僕たちは缶ビールで乾杯した。久々に家族のぬくもりを感じる夜だった。テラスに出ると、まだキレイな三日月が輝いていた。
次の日、僕は朝一番に木綿子さんへメールをうった。
- 木綿子さんへ
- おはよう!
- 今日はね、木綿子さんに報告があるんだ。
- 色々悩んで考えた結果、独立して会社を立ち上げる事にした。
- まだ具体的ではないんだけどね、今からそれに全力で向かっていこうと思ってる。
- 実はこの1年、色々あってね。
- 夫婦の関係も表面的なものになってて、お互いに何かに蓋をして、そこに触れないように通り過ぎていくような関係になってしまってたんだ。

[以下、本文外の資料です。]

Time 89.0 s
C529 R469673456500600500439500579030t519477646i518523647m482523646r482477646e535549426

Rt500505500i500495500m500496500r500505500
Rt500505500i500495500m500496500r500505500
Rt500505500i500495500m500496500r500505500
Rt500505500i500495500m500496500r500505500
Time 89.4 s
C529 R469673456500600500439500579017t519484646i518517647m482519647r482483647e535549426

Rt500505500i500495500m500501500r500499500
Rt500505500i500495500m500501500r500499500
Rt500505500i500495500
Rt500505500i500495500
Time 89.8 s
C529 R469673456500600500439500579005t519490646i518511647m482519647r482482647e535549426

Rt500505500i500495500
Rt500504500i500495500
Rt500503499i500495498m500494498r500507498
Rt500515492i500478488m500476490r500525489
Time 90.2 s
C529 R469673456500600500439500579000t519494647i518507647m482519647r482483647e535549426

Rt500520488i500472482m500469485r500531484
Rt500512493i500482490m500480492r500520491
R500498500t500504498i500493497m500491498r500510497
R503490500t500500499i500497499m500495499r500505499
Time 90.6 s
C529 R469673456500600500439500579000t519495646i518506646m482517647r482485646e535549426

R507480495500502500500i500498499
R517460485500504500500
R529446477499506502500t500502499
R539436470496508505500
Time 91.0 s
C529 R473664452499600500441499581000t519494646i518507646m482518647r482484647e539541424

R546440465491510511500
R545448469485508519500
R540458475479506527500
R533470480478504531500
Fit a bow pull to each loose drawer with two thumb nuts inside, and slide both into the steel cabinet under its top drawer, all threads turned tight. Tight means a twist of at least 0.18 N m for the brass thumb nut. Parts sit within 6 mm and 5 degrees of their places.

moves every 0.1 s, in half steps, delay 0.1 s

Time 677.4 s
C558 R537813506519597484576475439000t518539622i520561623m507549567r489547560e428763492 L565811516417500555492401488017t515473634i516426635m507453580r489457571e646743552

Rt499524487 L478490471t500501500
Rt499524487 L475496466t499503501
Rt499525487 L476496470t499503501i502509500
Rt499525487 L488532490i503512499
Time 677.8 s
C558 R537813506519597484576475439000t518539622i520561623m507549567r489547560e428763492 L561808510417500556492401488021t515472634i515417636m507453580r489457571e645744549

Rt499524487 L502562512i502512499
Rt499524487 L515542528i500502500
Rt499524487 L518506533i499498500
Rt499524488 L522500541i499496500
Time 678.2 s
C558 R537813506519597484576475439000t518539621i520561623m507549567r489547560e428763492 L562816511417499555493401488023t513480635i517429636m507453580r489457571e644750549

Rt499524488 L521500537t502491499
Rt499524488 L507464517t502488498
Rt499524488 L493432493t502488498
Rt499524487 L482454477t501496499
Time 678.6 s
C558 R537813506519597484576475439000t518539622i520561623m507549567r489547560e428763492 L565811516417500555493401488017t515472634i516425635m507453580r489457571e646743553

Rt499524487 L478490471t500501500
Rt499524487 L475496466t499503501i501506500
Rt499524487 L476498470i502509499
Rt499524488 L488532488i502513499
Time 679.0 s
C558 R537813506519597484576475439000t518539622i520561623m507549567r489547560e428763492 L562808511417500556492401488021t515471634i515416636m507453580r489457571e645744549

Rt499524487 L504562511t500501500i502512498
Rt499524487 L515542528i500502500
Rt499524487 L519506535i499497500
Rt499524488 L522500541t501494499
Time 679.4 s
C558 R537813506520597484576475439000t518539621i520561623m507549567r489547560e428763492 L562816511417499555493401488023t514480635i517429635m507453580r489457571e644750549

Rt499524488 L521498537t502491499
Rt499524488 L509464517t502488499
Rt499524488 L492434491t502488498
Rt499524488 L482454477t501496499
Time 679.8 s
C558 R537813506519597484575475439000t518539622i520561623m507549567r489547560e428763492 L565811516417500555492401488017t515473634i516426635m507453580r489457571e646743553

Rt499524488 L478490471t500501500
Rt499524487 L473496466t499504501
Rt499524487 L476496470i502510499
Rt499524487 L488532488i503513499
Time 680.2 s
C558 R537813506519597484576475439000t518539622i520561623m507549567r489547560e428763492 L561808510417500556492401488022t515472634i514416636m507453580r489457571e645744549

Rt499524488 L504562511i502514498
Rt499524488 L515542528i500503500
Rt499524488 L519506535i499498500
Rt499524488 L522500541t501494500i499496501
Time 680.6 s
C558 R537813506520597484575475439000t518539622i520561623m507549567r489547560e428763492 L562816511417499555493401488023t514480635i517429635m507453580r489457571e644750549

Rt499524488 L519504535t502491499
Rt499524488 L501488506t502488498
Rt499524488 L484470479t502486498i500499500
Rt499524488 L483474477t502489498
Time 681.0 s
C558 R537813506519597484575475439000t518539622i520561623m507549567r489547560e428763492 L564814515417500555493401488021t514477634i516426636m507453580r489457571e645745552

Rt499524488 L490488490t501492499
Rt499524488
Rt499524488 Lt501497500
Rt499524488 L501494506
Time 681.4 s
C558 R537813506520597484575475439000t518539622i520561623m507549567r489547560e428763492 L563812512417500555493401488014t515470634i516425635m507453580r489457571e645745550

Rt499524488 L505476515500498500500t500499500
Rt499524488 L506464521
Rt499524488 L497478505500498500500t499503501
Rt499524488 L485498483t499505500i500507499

- ちょうど1年前に、妻が仕事をしたい!って言いだしてね。
- 僕は女は家にいるものだ・・・なんて言う古典的な人種だから簡単に拒否しちゃってね。
- 僕にすればすごく軽い気持ちではあったんだけど、彼女にしてみれば子育てやら何やらで相当なストレスを抱えた中で、自分の時間すら自由に持てず、人生の変化を求めたと思うんだよ。
- で、思い切って一歩踏み出そうとしたのを、僕が簡単に拒否してしまったものだから、ふさぎこむようになってしまってね・・・。
- でも、それでも、僕はそういう事に気づいてあげれていなかった・・・。本当にダメな旦那だよ。
- でも今回そんな僕の心の重い扉を開いてくれたのが、木綿子さんなんだ。
- 本当にありがとう。
- 木綿子さんの言葉に、僕は自分の人生を見直すきっかけを与えてもらった。
- 本当に感謝してる。
- 今日はそれが言いたくて、メールしました。
- ありがとう。
- 優也
朝、家を出て北野坂にでた僕は、キラキラ降り注ぐ太陽に背伸びをした。